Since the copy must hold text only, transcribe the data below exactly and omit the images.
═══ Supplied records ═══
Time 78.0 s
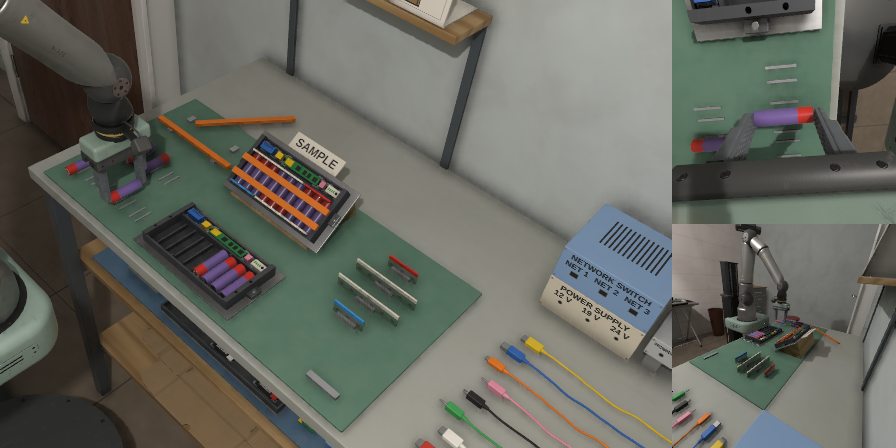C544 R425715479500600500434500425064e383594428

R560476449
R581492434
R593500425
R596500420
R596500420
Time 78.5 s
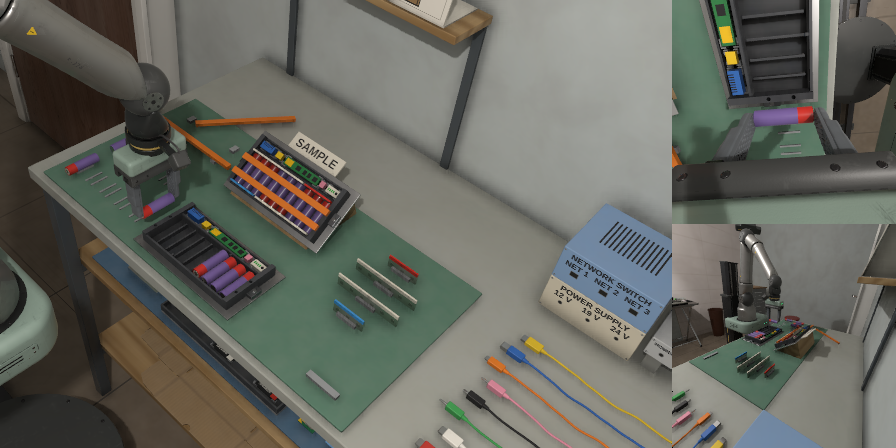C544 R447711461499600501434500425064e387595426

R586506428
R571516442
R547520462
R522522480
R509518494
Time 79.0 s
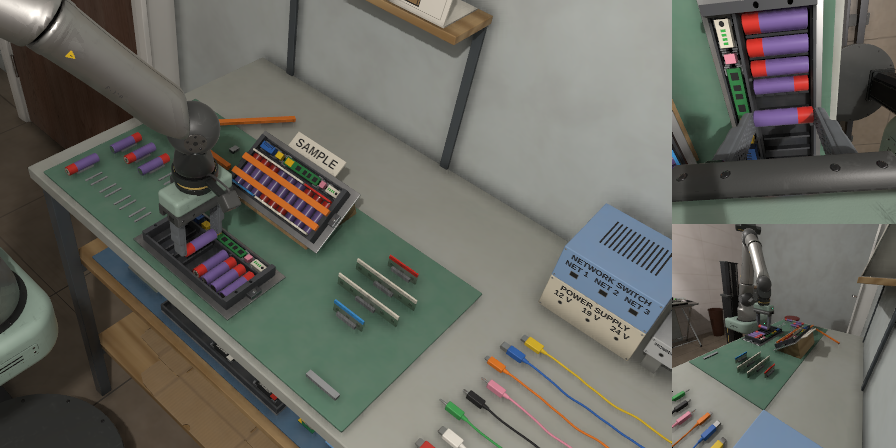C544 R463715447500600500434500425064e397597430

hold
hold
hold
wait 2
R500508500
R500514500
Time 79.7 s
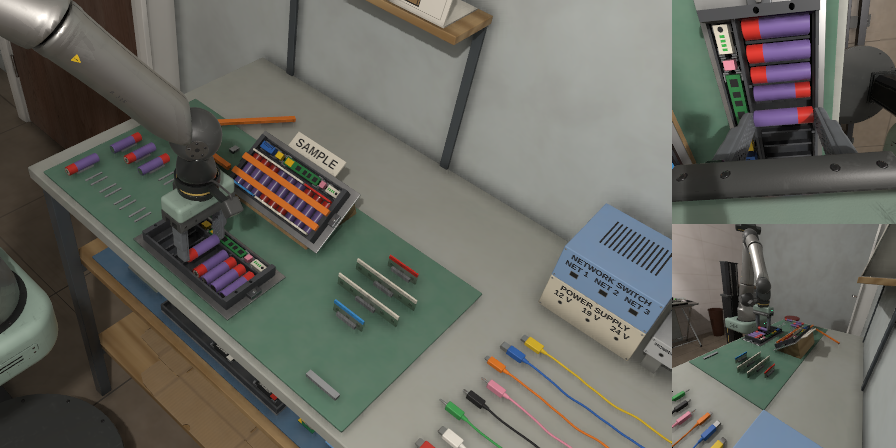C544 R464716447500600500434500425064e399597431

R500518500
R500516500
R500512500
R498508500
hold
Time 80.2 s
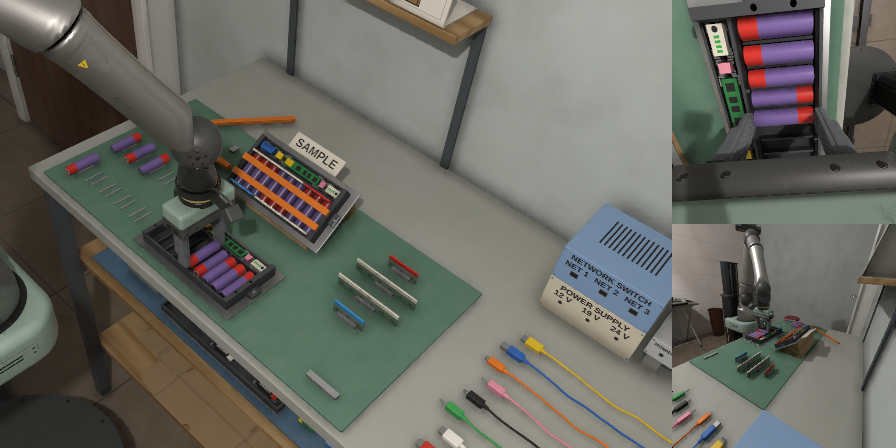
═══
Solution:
Time 78.0 s
C544 R425715479500600500434500425064e383594428

R560476449
R581492434
R593500425
R596500420
R596500420
Time 78.5 s
C544 R447711461499600501434500425064e387595426

R586506428
R571516442
R547520462
R522522480
R509518494
Time 79.0 s
C544 R463715447500600500434500425064e397597430

hold
hold
hold
wait 2
R500508500
R500514500
Time 79.7 s
C544 R464716447500600500434500425064e399597431

R500518500
R500516500
R500512500
R498508500
hold
Time 80.2 s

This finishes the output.